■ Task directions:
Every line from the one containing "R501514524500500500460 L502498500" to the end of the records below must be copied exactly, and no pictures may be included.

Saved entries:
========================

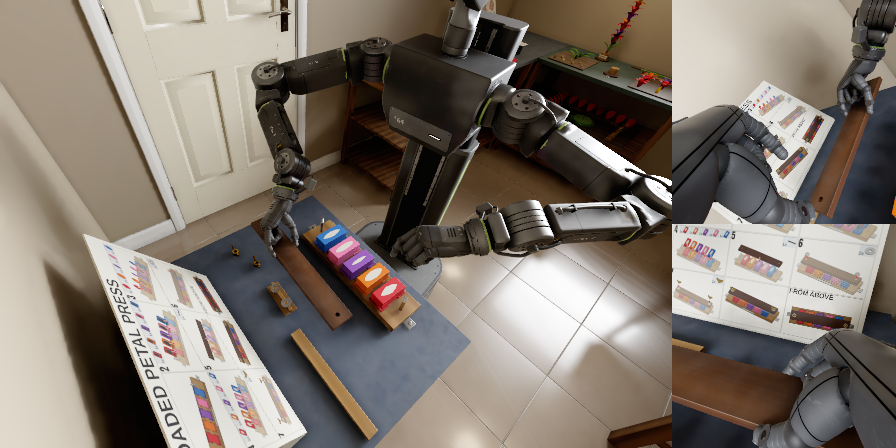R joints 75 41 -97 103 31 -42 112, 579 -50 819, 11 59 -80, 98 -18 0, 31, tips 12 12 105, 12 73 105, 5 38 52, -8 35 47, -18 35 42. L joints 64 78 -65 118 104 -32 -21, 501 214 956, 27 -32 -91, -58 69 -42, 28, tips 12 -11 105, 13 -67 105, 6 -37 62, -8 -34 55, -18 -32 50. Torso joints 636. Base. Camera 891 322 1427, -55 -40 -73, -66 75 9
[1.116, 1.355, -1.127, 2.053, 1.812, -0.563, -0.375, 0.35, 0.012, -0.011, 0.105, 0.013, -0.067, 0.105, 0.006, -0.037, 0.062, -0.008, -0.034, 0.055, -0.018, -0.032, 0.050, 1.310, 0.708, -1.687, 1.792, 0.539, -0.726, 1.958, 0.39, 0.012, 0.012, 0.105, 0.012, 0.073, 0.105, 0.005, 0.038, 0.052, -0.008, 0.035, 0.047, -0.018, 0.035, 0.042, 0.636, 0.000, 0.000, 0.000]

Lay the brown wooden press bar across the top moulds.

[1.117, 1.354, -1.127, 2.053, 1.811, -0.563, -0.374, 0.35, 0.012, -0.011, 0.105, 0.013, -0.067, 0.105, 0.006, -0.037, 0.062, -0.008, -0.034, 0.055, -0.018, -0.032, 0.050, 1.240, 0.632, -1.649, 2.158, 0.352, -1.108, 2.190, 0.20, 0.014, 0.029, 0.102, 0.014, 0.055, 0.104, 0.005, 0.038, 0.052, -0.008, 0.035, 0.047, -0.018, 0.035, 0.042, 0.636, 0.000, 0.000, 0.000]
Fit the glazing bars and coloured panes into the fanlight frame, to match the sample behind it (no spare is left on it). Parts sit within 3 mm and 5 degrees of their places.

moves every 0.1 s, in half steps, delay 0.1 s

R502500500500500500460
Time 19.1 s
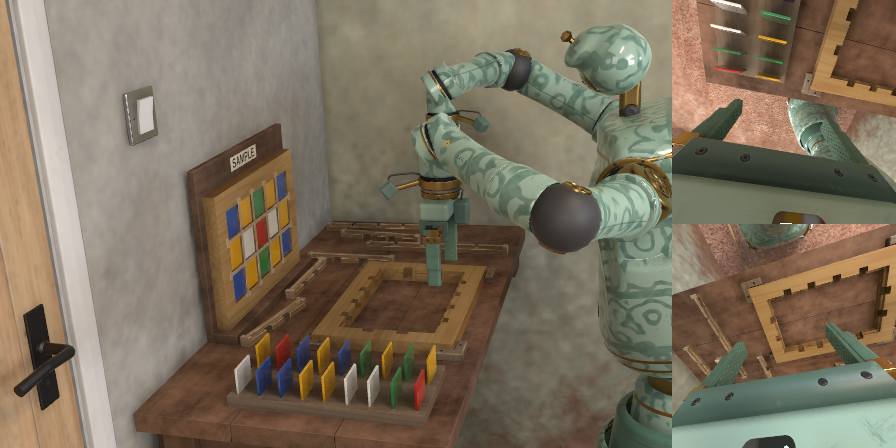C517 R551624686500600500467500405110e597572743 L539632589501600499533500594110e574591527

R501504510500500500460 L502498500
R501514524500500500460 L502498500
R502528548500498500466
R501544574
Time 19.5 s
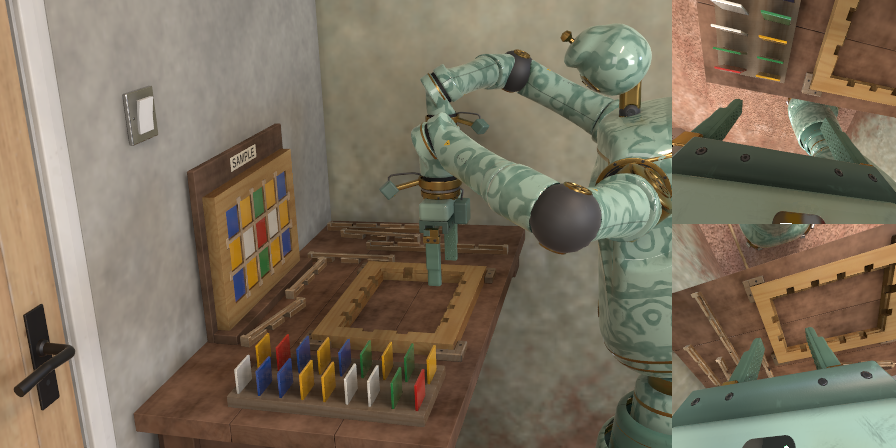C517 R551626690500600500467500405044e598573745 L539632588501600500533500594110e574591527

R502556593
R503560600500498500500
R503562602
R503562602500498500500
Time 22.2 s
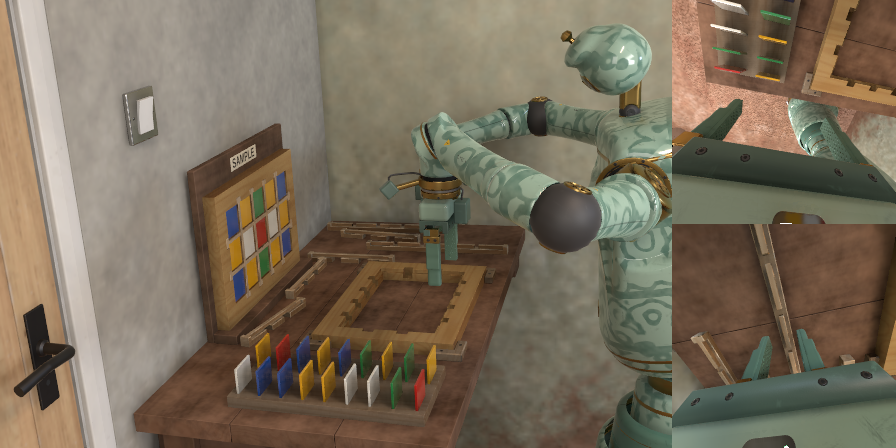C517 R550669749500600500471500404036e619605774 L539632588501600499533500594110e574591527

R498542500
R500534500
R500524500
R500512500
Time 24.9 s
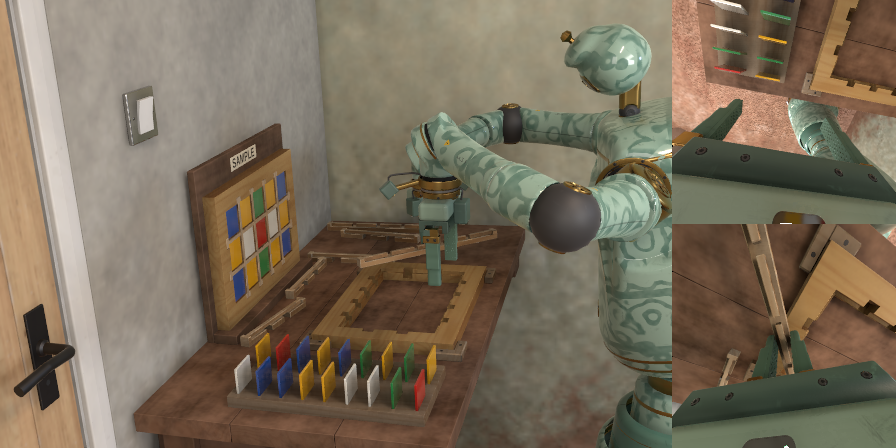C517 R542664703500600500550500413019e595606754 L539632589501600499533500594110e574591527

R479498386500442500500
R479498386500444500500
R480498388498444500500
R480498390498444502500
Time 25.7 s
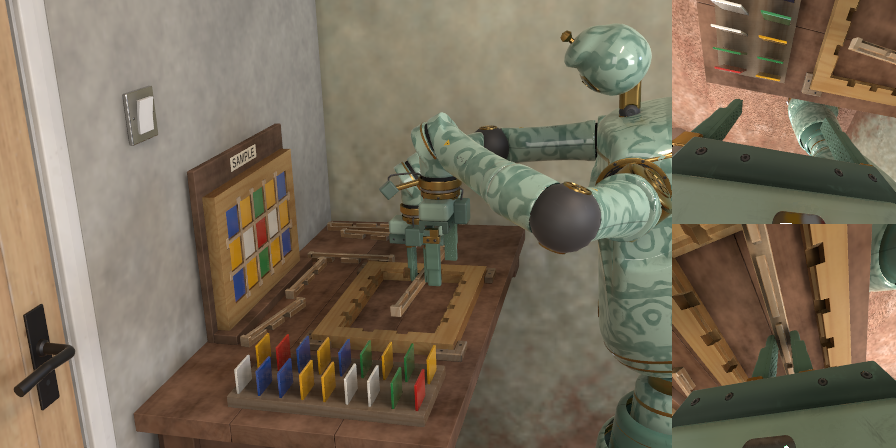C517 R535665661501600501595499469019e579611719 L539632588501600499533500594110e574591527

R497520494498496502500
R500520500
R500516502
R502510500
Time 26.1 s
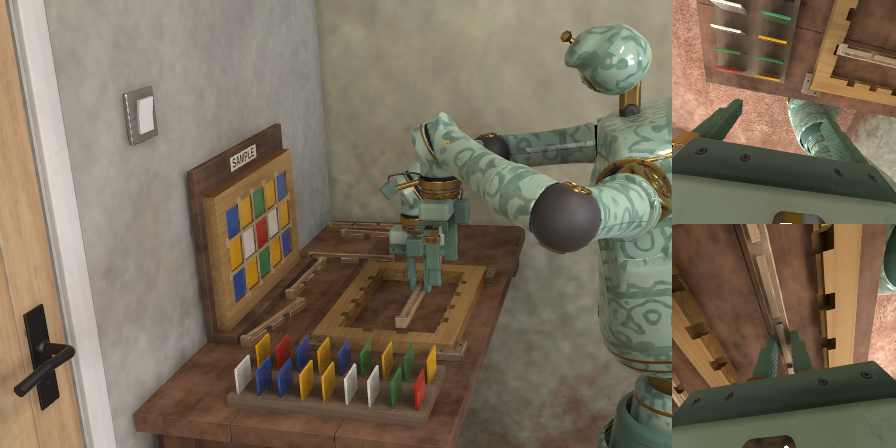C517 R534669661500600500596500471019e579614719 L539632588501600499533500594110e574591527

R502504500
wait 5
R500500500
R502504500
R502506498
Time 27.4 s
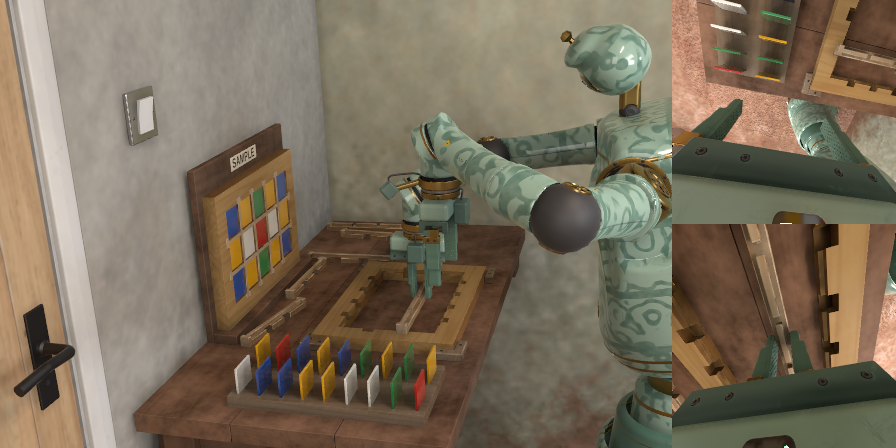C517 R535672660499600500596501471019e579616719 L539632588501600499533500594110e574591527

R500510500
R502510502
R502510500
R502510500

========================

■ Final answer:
R501514524500500500460 L502498500
R502528548500498500466
R501544574
Time 19.5 s
C517 R551626690500600500467500405044e598573745 L539632588501600500533500594110e574591527

R502556593
R503560600500498500500
R503562602
R503562602500498500500
Time 22.2 s
C517 R550669749500600500471500404036e619605774 L539632588501600499533500594110e574591527

R498542500
R500534500
R500524500
R500512500
Time 24.9 s
C517 R542664703500600500550500413019e595606754 L539632589501600499533500594110e574591527

R479498386500442500500
R479498386500444500500
R480498388498444500500
R480498390498444502500
Time 25.7 s
C517 R535665661501600501595499469019e579611719 L539632588501600499533500594110e574591527

R497520494498496502500
R500520500
R500516502
R502510500
Time 26.1 s
C517 R534669661500600500596500471019e579614719 L539632588501600499533500594110e574591527

R502504500
wait 5
R500500500
R502504500
R502506498
Time 27.4 s
C517 R535672660499600500596501471019e579616719 L539632588501600499533500594110e574591527

R500510500
R502510502
R502510500
R502510500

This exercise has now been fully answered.